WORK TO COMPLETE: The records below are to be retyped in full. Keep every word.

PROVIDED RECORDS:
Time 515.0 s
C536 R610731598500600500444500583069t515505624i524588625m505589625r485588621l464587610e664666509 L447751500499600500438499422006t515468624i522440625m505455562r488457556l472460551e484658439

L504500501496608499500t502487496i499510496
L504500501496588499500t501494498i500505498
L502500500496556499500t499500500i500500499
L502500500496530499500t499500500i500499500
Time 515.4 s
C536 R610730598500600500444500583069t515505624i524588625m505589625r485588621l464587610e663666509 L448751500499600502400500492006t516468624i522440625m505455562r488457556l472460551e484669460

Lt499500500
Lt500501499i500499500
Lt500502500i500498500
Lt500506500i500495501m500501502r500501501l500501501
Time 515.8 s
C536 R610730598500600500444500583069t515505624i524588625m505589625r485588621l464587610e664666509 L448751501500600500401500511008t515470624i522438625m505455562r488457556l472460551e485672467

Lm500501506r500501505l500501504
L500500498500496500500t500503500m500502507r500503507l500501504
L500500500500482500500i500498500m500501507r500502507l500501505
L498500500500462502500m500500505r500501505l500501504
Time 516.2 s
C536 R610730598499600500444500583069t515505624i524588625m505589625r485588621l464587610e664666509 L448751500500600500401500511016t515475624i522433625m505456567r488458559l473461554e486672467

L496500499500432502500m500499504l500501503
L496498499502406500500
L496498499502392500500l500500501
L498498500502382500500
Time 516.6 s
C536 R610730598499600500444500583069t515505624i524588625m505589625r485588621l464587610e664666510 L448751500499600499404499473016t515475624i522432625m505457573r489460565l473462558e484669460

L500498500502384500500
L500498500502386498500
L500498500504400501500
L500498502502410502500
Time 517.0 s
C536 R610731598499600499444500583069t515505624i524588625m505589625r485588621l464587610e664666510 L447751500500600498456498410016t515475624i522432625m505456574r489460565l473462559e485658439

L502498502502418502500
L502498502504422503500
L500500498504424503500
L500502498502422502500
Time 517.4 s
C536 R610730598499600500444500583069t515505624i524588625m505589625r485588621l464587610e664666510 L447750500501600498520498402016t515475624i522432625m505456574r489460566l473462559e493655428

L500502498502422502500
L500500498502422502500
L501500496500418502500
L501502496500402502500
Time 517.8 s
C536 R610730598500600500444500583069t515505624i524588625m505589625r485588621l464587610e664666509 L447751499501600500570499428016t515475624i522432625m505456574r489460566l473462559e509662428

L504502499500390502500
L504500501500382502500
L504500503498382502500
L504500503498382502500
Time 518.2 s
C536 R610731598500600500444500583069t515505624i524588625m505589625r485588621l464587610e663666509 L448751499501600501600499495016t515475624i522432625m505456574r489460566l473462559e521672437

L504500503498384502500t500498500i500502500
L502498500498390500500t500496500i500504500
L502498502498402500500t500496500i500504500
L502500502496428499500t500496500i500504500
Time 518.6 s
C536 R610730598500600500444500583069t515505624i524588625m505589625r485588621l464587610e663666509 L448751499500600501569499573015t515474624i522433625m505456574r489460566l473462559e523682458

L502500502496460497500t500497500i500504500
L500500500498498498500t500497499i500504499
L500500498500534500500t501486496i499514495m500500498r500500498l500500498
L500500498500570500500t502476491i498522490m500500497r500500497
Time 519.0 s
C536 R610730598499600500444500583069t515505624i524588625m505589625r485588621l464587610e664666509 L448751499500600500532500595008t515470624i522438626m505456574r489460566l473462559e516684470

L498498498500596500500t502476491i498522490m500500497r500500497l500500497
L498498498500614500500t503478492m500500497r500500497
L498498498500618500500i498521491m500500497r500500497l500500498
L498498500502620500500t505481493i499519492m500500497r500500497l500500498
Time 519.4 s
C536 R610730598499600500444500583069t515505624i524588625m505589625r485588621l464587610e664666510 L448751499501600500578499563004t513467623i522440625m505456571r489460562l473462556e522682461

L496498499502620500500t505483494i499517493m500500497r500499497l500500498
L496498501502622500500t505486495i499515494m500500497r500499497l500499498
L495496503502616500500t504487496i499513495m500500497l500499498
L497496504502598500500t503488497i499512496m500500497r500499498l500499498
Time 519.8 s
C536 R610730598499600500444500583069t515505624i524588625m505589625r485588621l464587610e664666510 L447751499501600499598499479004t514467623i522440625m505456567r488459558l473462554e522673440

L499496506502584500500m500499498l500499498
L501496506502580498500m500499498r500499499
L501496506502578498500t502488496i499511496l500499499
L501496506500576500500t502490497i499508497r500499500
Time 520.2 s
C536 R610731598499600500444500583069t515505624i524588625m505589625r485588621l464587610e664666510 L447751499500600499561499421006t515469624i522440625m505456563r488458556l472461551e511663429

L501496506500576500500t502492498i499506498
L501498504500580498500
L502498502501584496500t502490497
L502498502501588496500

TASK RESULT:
Time 515.0 s
C536 R610731598500600500444500583069t515505624i524588625m505589625r485588621l464587610e664666509 L447751500499600500438499422006t515468624i522440625m505455562r488457556l472460551e484658439

L504500501496608499500t502487496i499510496
L504500501496588499500t501494498i500505498
L502500500496556499500t499500500i500500499
L502500500496530499500t499500500i500499500
Time 515.4 s
C536 R610730598500600500444500583069t515505624i524588625m505589625r485588621l464587610e663666509 L448751500499600502400500492006t516468624i522440625m505455562r488457556l472460551e484669460

Lt499500500
Lt500501499i500499500
Lt500502500i500498500
Lt500506500i500495501m500501502r500501501l500501501
Time 515.8 s
C536 R610730598500600500444500583069t515505624i524588625m505589625r485588621l464587610e664666509 L448751501500600500401500511008t515470624i522438625m505455562r488457556l472460551e485672467

Lm500501506r500501505l500501504
L500500498500496500500t500503500m500502507r500503507l500501504
L500500500500482500500i500498500m500501507r500502507l500501505
L498500500500462502500m500500505r500501505l500501504
Time 516.2 s
C536 R610730598499600500444500583069t515505624i524588625m505589625r485588621l464587610e664666509 L448751500500600500401500511016t515475624i522433625m505456567r488458559l473461554e486672467

L496500499500432502500m500499504l500501503
L496498499502406500500
L496498499502392500500l500500501
L498498500502382500500
Time 516.6 s
C536 R610730598499600500444500583069t515505624i524588625m505589625r485588621l464587610e664666510 L448751500499600499404499473016t515475624i522432625m505457573r489460565l473462558e484669460

L500498500502384500500
L500498500502386498500
L500498500504400501500
L500498502502410502500
Time 517.0 s
C536 R610731598499600499444500583069t515505624i524588625m505589625r485588621l464587610e664666510 L447751500500600498456498410016t515475624i522432625m505456574r489460565l473462559e485658439

L502498502502418502500
L502498502504422503500
L500500498504424503500
L500502498502422502500
Time 517.4 s
C536 R610730598499600500444500583069t515505624i524588625m505589625r485588621l464587610e664666510 L447750500501600498520498402016t515475624i522432625m505456574r489460566l473462559e493655428

L500502498502422502500
L500500498502422502500
L501500496500418502500
L501502496500402502500
Time 517.8 s
C536 R610730598500600500444500583069t515505624i524588625m505589625r485588621l464587610e664666509 L447751499501600500570499428016t515475624i522432625m505456574r489460566l473462559e509662428

L504502499500390502500
L504500501500382502500
L504500503498382502500
L504500503498382502500
Time 518.2 s
C536 R610731598500600500444500583069t515505624i524588625m505589625r485588621l464587610e663666509 L448751499501600501600499495016t515475624i522432625m505456574r489460566l473462559e521672437

L504500503498384502500t500498500i500502500
L502498500498390500500t500496500i500504500
L502498502498402500500t500496500i500504500
L502500502496428499500t500496500i500504500
Time 518.6 s
C536 R610730598500600500444500583069t515505624i524588625m505589625r485588621l464587610e663666509 L448751499500600501569499573015t515474624i522433625m505456574r489460566l473462559e523682458

L502500502496460497500t500497500i500504500
L500500500498498498500t500497499i500504499
L500500498500534500500t501486496i499514495m500500498r500500498l500500498
L500500498500570500500t502476491i498522490m500500497r500500497
Time 519.0 s
C536 R610730598499600500444500583069t515505624i524588625m505589625r485588621l464587610e664666509 L448751499500600500532500595008t515470624i522438626m505456574r489460566l473462559e516684470

L498498498500596500500t502476491i498522490m500500497r500500497l500500497
L498498498500614500500t503478492m500500497r500500497
L498498498500618500500i498521491m500500497r500500497l500500498
L498498500502620500500t505481493i499519492m500500497r500500497l500500498
Time 519.4 s
C536 R610730598499600500444500583069t515505624i524588625m505589625r485588621l464587610e664666510 L448751499501600500578499563004t513467623i522440625m505456571r489460562l473462556e522682461

L496498499502620500500t505483494i499517493m500500497r500499497l500500498
L496498501502622500500t505486495i499515494m500500497r500499497l500499498
L495496503502616500500t504487496i499513495m500500497l500499498
L497496504502598500500t503488497i499512496m500500497r500499498l500499498
Time 519.8 s
C536 R610730598499600500444500583069t515505624i524588625m505589625r485588621l464587610e664666510 L447751499501600499598499479004t514467623i522440625m505456567r488459558l473462554e522673440

L499496506502584500500m500499498l500499498
L501496506502580498500m500499498r500499499
L501496506502578498500t502488496i499511496l500499499
L501496506500576500500t502490497i499508497r500499500
Time 520.2 s
C536 R610731598499600500444500583069t515505624i524588625m505589625r485588621l464587610e664666510 L447751499500600499561499421006t515469624i522440625m505456563r488458556l472461551e511663429

L501496506500576500500t502492498i499506498
L501498504500580498500
L502498502501584496500t502490497
L502498502501588496500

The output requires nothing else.